- Directed by: Declan Whitebloom
- Written by: Ian Hayden
- Starring: Ruby Rose Frank Grillo Patrick Schwarzenegger
- Distributed by: AMC+
- Release date: August 5, 2022;
- Running time: 94 minutes
- Country: United States
- Language: English

= Stowaway (2022 film) =

Stowaway is a 2022 American thriller film written by Ian Hayden, directed by Declan Whitebloom and starring Ruby Rose, Frank Grillo and Patrick Schwarzenegger.
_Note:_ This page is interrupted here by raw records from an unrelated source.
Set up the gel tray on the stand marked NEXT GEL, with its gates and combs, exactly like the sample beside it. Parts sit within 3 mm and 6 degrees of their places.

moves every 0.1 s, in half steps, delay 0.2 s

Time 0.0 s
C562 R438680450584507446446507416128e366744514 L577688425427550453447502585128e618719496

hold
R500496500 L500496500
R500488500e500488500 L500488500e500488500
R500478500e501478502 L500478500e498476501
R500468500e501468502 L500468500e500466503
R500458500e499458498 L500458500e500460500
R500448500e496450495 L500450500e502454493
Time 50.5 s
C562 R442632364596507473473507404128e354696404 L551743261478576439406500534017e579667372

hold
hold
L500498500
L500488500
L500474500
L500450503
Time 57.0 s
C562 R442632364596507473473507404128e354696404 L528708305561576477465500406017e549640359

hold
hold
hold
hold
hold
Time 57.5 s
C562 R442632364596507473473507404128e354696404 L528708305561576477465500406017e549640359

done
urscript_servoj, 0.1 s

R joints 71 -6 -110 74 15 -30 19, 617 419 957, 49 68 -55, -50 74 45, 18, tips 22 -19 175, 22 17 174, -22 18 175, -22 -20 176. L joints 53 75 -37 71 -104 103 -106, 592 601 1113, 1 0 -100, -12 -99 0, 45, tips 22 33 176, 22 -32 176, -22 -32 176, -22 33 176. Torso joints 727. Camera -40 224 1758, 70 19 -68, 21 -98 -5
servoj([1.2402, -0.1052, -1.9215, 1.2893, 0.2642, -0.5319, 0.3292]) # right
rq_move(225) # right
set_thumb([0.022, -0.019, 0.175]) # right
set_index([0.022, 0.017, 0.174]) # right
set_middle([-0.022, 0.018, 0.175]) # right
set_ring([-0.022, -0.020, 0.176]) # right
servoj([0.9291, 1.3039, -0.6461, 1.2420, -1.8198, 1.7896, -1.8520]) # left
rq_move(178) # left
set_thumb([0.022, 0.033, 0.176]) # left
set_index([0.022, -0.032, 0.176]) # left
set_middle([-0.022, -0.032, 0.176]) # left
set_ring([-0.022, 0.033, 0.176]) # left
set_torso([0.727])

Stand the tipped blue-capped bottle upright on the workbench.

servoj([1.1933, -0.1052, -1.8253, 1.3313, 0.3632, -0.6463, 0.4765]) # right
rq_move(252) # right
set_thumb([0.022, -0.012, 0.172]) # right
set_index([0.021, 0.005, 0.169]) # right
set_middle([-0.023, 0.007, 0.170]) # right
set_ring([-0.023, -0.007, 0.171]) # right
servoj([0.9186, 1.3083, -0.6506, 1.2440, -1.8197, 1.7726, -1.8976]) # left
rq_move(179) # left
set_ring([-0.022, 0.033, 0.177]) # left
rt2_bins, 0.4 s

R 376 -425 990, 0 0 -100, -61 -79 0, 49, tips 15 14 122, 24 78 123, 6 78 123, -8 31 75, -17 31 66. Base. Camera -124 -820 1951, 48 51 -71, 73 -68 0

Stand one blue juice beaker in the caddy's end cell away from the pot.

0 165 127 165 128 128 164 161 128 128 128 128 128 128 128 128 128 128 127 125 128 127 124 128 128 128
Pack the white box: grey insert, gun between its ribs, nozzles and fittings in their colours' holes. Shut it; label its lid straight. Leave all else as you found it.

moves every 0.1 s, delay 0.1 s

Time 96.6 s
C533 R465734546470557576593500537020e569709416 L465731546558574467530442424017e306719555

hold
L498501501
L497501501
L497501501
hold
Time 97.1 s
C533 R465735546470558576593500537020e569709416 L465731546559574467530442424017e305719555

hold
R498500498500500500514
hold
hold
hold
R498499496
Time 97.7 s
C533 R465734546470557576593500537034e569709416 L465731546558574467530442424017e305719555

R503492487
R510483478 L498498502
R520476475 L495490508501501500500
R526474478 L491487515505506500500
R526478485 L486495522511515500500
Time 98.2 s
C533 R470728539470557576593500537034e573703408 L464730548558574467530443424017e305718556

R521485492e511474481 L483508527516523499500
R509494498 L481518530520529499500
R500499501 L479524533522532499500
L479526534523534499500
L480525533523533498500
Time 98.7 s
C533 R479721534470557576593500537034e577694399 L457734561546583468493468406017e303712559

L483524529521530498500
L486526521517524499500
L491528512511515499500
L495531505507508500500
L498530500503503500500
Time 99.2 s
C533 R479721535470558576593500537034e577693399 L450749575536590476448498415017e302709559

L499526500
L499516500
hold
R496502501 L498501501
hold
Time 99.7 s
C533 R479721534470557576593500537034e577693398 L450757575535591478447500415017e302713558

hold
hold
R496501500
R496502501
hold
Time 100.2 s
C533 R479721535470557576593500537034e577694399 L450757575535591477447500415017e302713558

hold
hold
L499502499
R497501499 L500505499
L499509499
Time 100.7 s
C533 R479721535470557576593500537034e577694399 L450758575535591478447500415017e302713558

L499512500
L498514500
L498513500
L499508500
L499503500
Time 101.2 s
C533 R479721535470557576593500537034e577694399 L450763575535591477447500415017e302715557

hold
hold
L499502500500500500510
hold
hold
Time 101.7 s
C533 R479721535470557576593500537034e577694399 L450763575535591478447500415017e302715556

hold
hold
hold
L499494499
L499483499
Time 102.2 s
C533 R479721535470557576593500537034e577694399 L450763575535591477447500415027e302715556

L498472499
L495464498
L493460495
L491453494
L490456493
It is Whitebloom's feature directorial debut.

==Plot==
Bella inherits a yacht from her father, who was a mercenary.
She wants to take a trip on it with her boyfriend Michael, but the yacht is attacked by Meeser, a colleague of her father's, who wants to get his hands on money they stole together.
Michael escapes to get help.
Meanwhile, Bella learns from Captain Lawson that her father donated the money to charitable organizations.
Meeser murders him, Bella escapes from the ship, detonates an explosive device, and is rescued by the coast guard, alerted by Michael.
Bella then donates a share of the insurance money from the yacht to Captain Lawson's widow.

==Cast==
- Ruby Rose as Bella Denton
- Patrick Schwarzenegger as Michael
- Frank Grillo as Meeser
- Scotty Bohnen as Sunshine
- Danny Bohnen as Jim
- Luis Da Silva as Captain Lawson
- Major Dodge as Arthur Denton

==Release==
The film was released on AMC+ on August 5, 2022.

==Reception==
Alistair Lawrence of Common Sense Media awarded the film two stars out of five.

Brittany Witherspoon of Screen Rant also awarded the film two stars out of five.